Dynamic Data Integration

Fast-RTPS 1.7.0 includes Dynamic Data Types and XML Types as new features. Integration Service benefits from these features allowing to integrate Dynamic Data Types for the transformation of data types.

This use case illustrates a scenario using both types of Dynamic Data declarations (Dynamic Data Types and XML Types) and a transformation function. For a full use case explaining transformation functions, you can see Data transformation section.

The following image shows the data flow through a transformation function.

_images/DYNAMIC_CASE.png

Dynamic Data usage and configuration

There are two ways to declare Dynamic Data Types in Integration Service. They could be created using IS Types Libraries, or they can be declared directly as Fast-RTPS XML Types in the XML configuration file.

<is_types>
    <!-- Fast-RTPS XML Types -->
    <types>
        <type>
            <struct name="HelloWorld">
                <unsignedlong name="index"/>
                <string name="message"/>
            </struct>
        </type>
    </types>

    <!-- IS Types Libraries -->
    <type name="ShapeType">
        <library>libshape.so</library>
    </type>
    <types_library>libdefault.so</types_library>
</is_types>

This example needs to define two Dynamic Data Types: TypeA and TypeB, that will be used to communicate the DDS World A with DDS World B, applying a transformation function, that will be the typical scenario.
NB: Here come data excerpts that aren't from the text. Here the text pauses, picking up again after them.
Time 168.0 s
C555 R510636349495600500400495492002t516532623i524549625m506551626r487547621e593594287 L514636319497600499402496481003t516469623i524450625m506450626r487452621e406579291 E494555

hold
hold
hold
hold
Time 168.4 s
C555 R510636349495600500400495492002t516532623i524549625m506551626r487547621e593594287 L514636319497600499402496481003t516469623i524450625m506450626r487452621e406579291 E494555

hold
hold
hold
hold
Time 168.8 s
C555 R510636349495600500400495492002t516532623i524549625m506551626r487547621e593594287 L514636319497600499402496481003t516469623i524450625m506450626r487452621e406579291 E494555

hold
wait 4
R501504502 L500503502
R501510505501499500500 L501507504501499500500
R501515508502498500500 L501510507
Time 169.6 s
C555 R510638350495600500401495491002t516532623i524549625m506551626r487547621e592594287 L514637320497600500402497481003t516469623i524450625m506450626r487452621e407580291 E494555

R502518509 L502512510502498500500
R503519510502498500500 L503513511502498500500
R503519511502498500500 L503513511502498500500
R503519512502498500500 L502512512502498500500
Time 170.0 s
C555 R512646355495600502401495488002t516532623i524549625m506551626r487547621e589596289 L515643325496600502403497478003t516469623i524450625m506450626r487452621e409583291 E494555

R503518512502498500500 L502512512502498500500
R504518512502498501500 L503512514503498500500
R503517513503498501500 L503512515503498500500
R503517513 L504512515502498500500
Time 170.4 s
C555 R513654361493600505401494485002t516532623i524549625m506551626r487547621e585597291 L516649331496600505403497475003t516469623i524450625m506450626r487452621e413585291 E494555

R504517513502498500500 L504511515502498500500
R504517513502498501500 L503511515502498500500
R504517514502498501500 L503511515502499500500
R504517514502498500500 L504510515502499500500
The first step is creating the XML configuration file to indicate which library implements each data type. In this case, both types TypeA and TypeB will be implemented in the same library.

<is_types>
    <type name="TypeA">
        <library>libtypeatypeb.so</library>
    </type>
    <type name="TypeB">
        <library>libtypeatypeb.so</library>
    </type>
</is_types>

Then, in the Fast-RTPS profiles section, the publisher and subscriber can refer the data types by name.

<profiles>
    <participant profile_name="DDSWorldA">
        <rtps>
            <builtin>
                <domainId>0</domainId>
            </builtin>
        </rtps>
    </participant>

    <participant profile_name="DDSWorldB">
        <rtps>
            <builtin>
                <domainId>5</domainId>
            </builtin>
        </rtps>
    </participant>

    <subscriber profile_name="is_subscriber">
        <topic>
            <name>DDSTopicA</name>
            <dataType>TypeA</dataType>
        </topic>
    </subscriber>

    <publisher profile_name="is_publisher">
        <topic>
            <name>DDSTopicA</name>
            <dataType>TypeB</dataType>
        </topic>
    </publisher>
</profiles>

And finally it needs a Connector to relate all the components:

<connector name="DDS_A_to_B">
    <reader participant_profile="DDSWorldA" subscriber_profile="is_subscriber"/>
    <writer participant_profile="DDSWorldB" publisher_profile="is_publisher"/>
    <transformation file="libtransform.so" function="transformAtoB"/>
</connector>

As this scenario focus on Dynamic Topic Data, it isn’t going to explain how to create the Transformation Library, but there is a complete use case about it in Data transformation section.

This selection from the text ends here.